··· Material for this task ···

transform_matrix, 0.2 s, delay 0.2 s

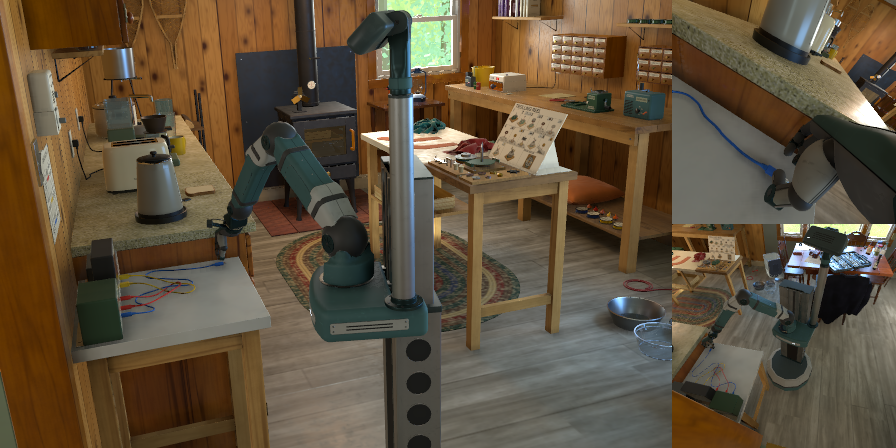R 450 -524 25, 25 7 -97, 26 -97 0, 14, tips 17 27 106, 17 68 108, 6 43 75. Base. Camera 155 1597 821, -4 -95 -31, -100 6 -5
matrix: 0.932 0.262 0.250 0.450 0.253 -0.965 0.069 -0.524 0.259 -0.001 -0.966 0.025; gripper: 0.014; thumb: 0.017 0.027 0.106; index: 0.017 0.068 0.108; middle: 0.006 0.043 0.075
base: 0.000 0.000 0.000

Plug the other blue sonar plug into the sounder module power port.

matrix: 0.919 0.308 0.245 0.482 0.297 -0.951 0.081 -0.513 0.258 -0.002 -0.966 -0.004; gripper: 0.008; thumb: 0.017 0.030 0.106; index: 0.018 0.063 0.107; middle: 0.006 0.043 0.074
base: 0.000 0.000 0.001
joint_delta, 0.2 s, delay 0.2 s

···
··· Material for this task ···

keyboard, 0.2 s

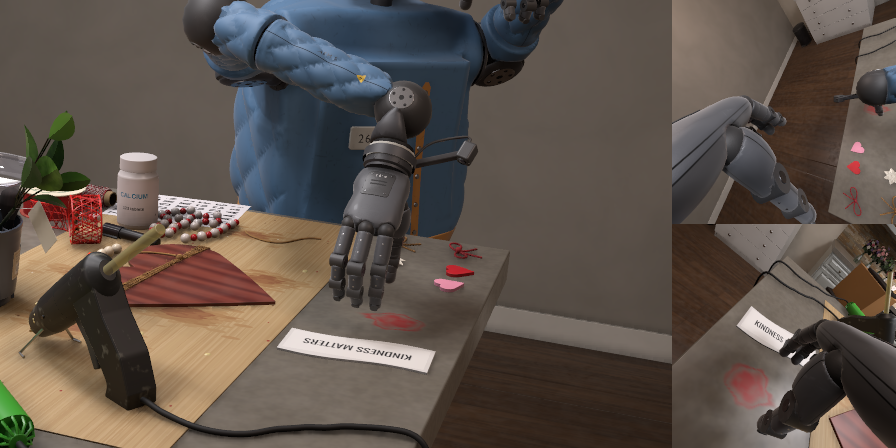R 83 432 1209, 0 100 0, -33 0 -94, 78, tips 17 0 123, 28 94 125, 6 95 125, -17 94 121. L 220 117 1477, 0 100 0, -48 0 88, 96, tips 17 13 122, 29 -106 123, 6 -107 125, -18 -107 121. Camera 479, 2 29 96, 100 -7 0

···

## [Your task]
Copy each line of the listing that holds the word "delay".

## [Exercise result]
transform_matrix, 0.2 s, delay 0.2 s
joint_delta, 0.2 s, delay 0.2 s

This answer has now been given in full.